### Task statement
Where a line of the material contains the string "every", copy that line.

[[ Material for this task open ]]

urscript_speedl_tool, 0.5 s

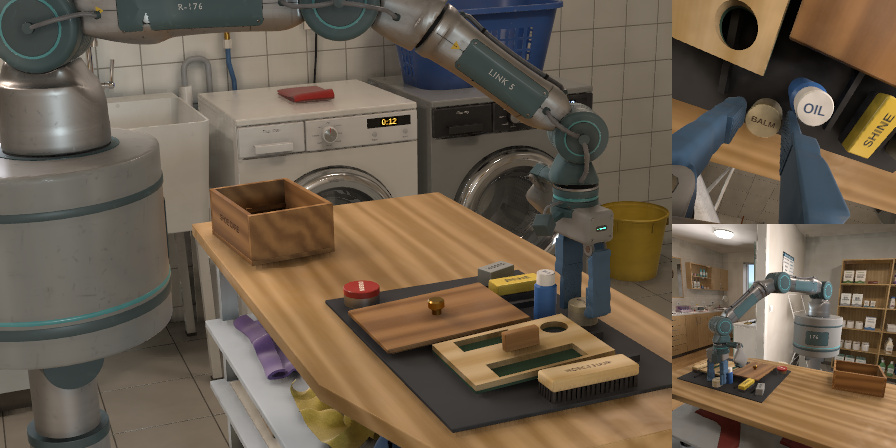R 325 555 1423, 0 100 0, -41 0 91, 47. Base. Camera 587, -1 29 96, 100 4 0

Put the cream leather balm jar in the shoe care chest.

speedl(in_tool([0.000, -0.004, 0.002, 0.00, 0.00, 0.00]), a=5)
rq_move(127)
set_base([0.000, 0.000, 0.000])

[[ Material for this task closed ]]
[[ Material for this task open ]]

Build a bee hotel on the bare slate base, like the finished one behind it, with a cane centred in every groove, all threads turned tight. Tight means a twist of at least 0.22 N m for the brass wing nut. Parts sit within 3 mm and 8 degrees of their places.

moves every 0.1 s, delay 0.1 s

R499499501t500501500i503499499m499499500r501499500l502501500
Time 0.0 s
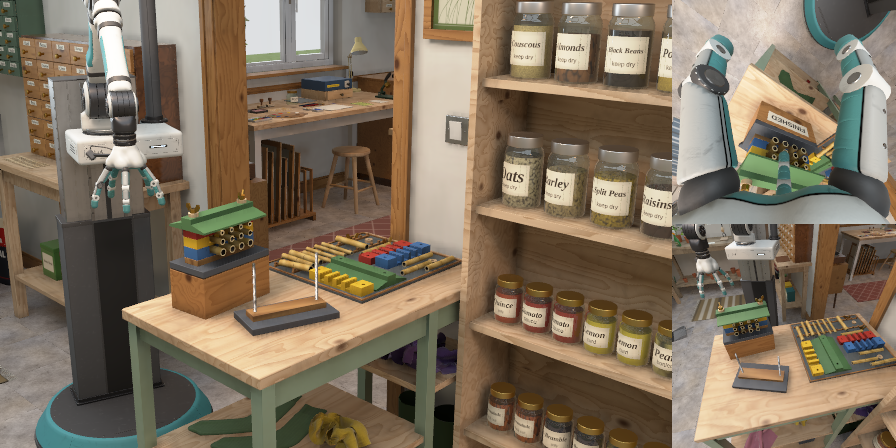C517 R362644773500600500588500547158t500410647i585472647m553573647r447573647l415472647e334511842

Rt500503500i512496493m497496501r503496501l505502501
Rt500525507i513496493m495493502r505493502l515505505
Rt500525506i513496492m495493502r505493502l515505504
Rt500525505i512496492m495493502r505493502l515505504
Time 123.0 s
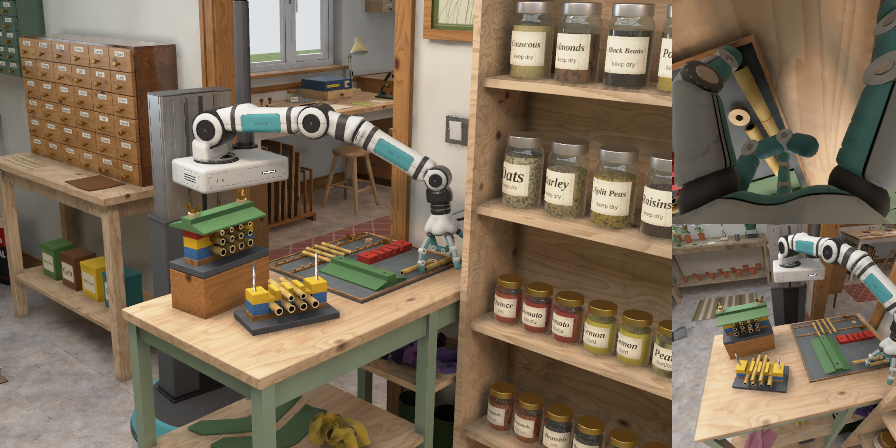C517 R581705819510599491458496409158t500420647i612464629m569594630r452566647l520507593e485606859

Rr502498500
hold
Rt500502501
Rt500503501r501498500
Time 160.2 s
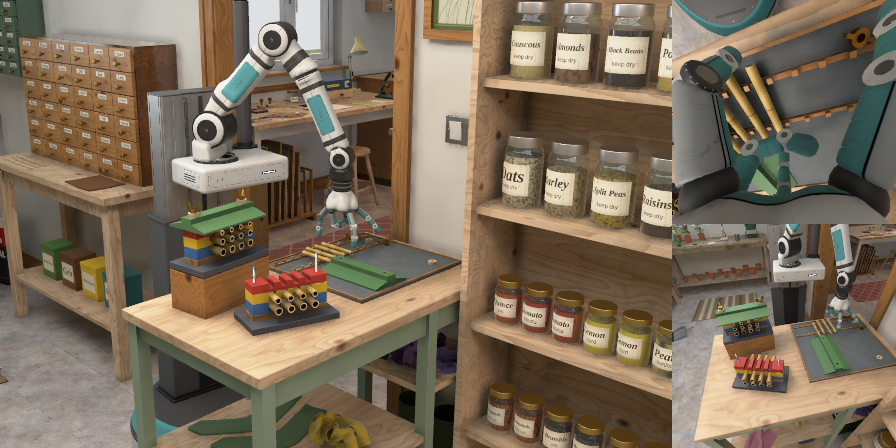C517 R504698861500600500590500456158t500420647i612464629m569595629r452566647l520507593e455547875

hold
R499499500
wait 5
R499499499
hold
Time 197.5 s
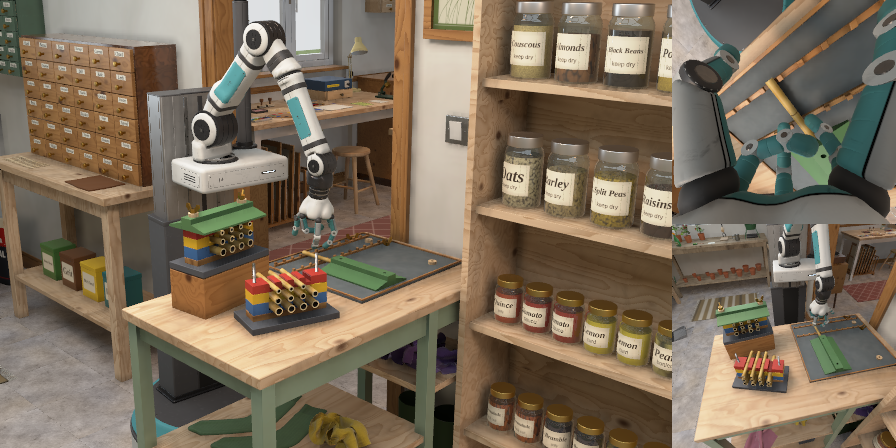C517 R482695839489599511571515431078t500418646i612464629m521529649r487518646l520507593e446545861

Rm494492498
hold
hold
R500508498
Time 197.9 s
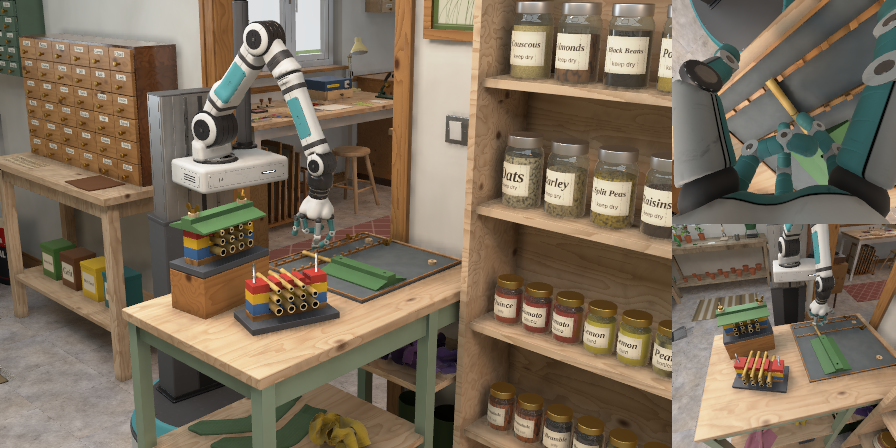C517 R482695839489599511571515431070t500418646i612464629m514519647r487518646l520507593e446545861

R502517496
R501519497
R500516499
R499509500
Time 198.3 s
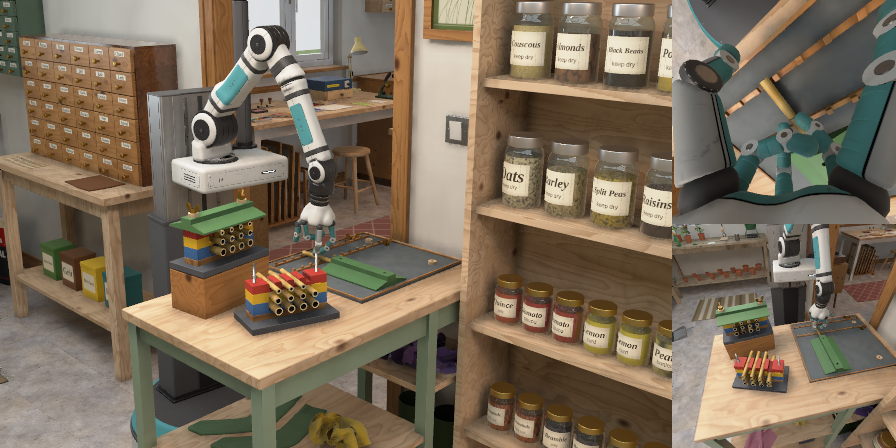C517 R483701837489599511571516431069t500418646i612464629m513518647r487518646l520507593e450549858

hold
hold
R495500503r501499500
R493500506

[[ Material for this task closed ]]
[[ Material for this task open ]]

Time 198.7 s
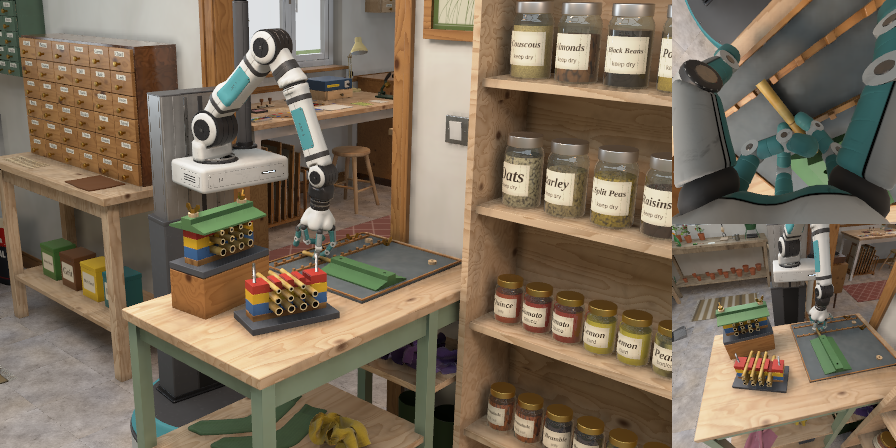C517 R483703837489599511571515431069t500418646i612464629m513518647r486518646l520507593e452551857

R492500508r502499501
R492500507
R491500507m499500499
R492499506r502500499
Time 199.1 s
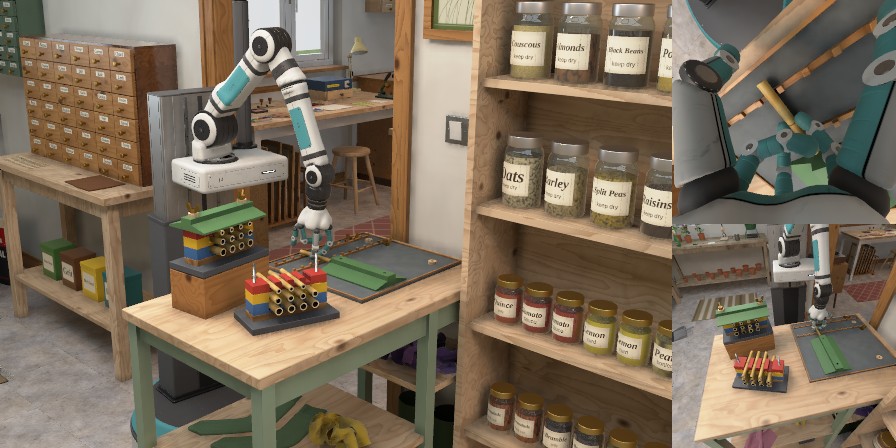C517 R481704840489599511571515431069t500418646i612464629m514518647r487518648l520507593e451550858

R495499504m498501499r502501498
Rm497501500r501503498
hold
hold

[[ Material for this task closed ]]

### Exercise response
Build a bee hotel on the bare slate base, like the finished one behind it, with a cane centred in every groove, all threads turned tight. Tight means a twist of at least 0.22 N m for the brass wing nut. Parts sit within 3 mm and 8 degrees of their places.
moves every 0.1 s, delay 0.1 s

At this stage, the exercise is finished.